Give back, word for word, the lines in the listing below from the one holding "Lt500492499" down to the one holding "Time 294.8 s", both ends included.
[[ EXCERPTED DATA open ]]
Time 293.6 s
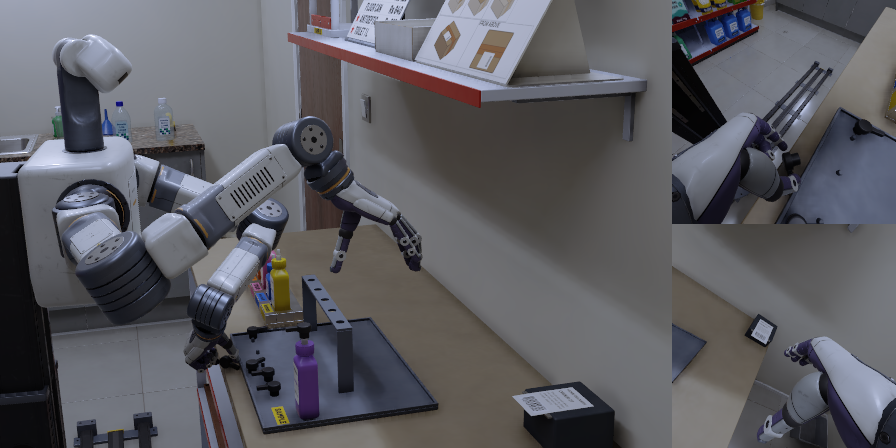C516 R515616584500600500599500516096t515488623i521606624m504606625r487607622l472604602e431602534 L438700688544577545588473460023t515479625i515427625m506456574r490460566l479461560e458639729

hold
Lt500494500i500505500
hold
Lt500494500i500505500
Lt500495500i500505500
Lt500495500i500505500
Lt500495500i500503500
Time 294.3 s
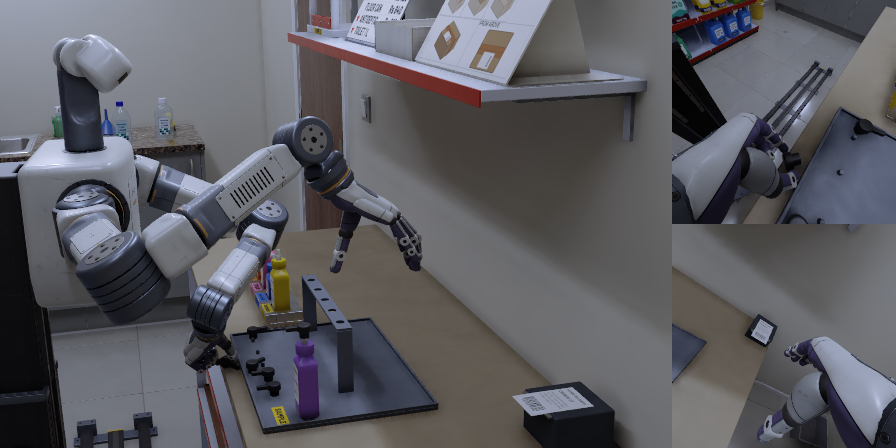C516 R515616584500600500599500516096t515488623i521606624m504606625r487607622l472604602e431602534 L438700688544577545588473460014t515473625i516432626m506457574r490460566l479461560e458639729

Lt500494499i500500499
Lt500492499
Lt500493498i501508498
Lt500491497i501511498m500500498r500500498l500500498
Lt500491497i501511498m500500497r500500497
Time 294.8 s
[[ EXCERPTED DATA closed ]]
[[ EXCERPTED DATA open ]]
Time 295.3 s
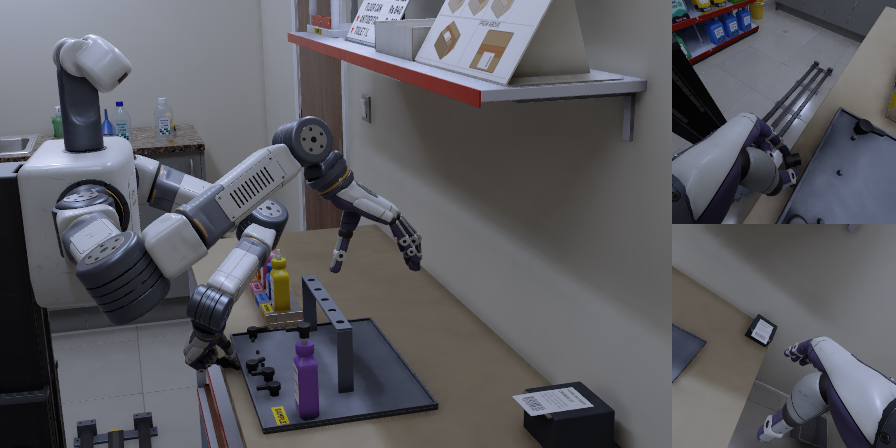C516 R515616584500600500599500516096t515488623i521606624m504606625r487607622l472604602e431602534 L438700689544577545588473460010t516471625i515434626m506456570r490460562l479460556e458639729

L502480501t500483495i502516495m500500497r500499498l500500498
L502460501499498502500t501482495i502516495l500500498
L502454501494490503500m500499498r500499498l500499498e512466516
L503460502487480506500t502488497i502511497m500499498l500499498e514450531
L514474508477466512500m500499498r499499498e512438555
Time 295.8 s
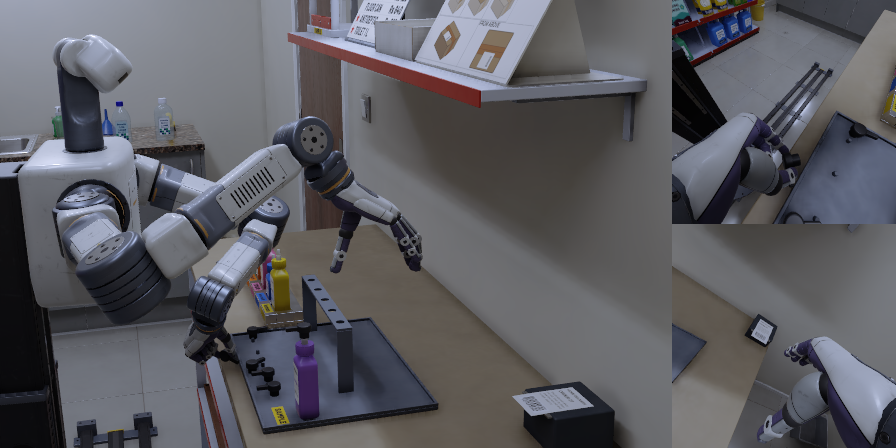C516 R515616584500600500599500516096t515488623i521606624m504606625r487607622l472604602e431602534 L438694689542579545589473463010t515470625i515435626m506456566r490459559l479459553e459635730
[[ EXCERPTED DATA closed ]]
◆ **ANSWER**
Lt500492499
Lt500493498i501508498
Lt500491497i501511498m500500498r500500498l500500498
Lt500491497i501511498m500500497r500500497
Time 294.8 s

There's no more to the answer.